A minha empresa deverá ter um plano de contingência? Quais as medidas que o plano deve prever? Posso/devo isolar os meus trabalhadores, realizar exames de saúde ou questionários sobre a sua vida privada?

Tanto quanto é do nosso conhecimento, não foi aprovada especificamente qualquer disposição legal/medida relacionada com a COVID-19 na Guiné Equatorial que obrigue as empresas a preparar um plano de contingência. Por conseguinte, as regras gerais estabelecidas (entre outras) na legislação laboral e sobre privacidade dos dados pessoais em vigor no País (incluindo em relação ao direito à privacidade) são plenamente aplicáveis e qualquer plano/medidas de contingência tomadas devem ser consistentes com as mesmas.

Dito isto, fazemos notar que o Decreto 42/2020 estabelece que, "Sendo a COVID-19 um problema de Saúde Pública que todos afeta, todos devem lutar contra ele e todas as estruturas e camadas da Sociedade devem unir-se aos esforços do Governo e do Ministério da Saúde, com os mesmos contribuindo o mais possível e fiscalizando o cumprimento das medidas adotadas". Com base nesta disposição legal - que, de acordo com o nosso melhor entendimento, ainda se considera em vigor -, consideramos que as autoridades locais têm margem para exigir, com algum grau de razoabilidade, que a sua empresa prepare um plano de contingência específico para a COVID-19 que assegure o cumprimento das medidas postas em prática no País durante o surto ou que não esteja em contradição com o acima referido (por exemplo que i) não mais de 10 (dez) trabalhadores trabalhem no mesmo local; ii) todo o pessoal da empresa utilize máscaras e luvas; iii) qualquer trabalhador que tenha entrado no país após 1 de março de 2020 contacte as autoridades sanitárias e cumpra as suas ordens; iv) os trabalhadores não viajem por razões de trabalho, a menos que haja razões de força maior comprovadas; v) sejam aplicadas na cantina da sua empresa regras estritas de distanciamento social, saúde e higiene; vi) sejam colocados equipamentos automáticos de desinfeção e medição da temperatura nos locais de acesso aos edifícios; e vii) o CTN seja avisado de qualquer indício de COVID-19). Além disso, a aplicação destas medidas será sempre considerada como o cumprimento de deveres gerais de cuidado, o que, por sua vez, lhe confere proteção adicional e poderá afastar, entre outros, responsabilidade civil.

 

Tenho de adotar especiais cuidados com trabalhadoras grávidas, trabalhadores com capacidade de trabalho reduzida, dificuldades respiratórias ou menores de idade?
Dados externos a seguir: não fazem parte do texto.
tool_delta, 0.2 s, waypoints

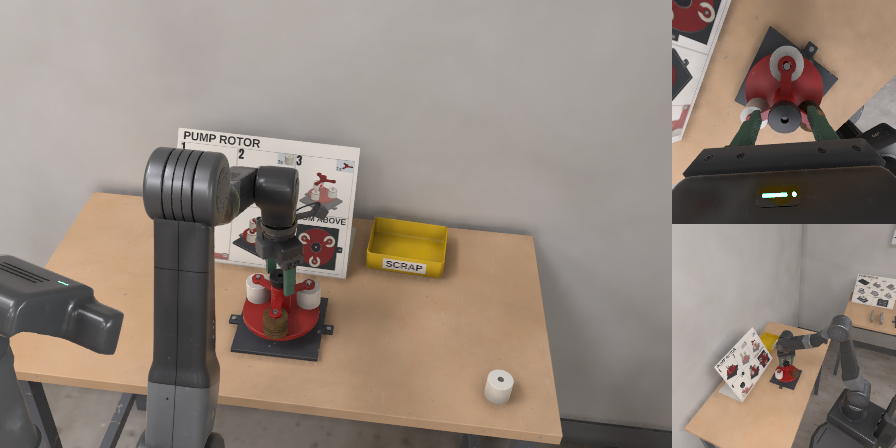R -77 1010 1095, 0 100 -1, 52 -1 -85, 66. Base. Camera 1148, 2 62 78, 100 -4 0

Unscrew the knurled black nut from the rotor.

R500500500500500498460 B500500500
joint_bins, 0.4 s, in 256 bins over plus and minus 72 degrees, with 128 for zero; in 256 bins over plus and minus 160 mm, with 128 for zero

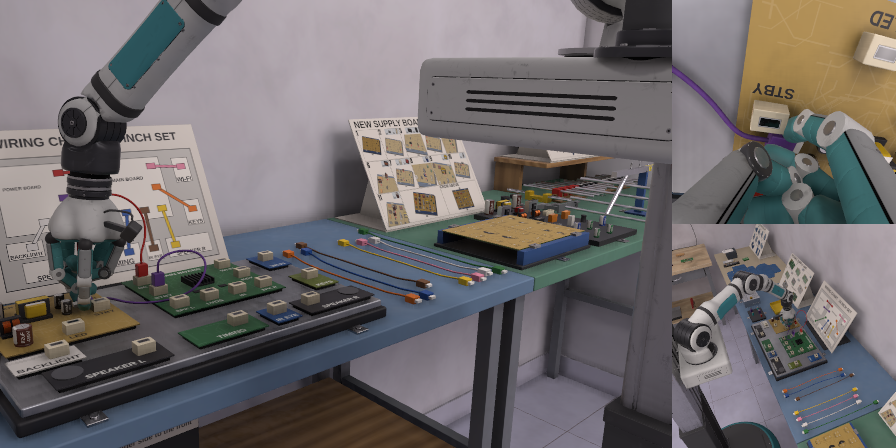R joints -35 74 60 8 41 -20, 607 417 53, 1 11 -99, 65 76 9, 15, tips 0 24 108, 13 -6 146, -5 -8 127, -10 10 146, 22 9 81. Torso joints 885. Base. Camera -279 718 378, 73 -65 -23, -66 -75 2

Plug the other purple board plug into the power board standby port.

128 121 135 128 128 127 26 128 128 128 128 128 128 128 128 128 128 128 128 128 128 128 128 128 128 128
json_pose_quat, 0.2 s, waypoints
Tanto quanto é do nosso conhecimento, não foi aprovada especificamente qualquer disposição legal/medida relacionada com a COVID-19 na Guiné Equatorial que obrigue as empresas a adotar estas medidas. Por conseguinte, as regras gerais estabelecidas (entre outras) na legislação laboral em vigor no país (incluindo as relativas ao trabalho de menores) são plenamente aplicáveis e quaisquer medidas que venham a ser adotadas devem ser consistentes com as mesmas.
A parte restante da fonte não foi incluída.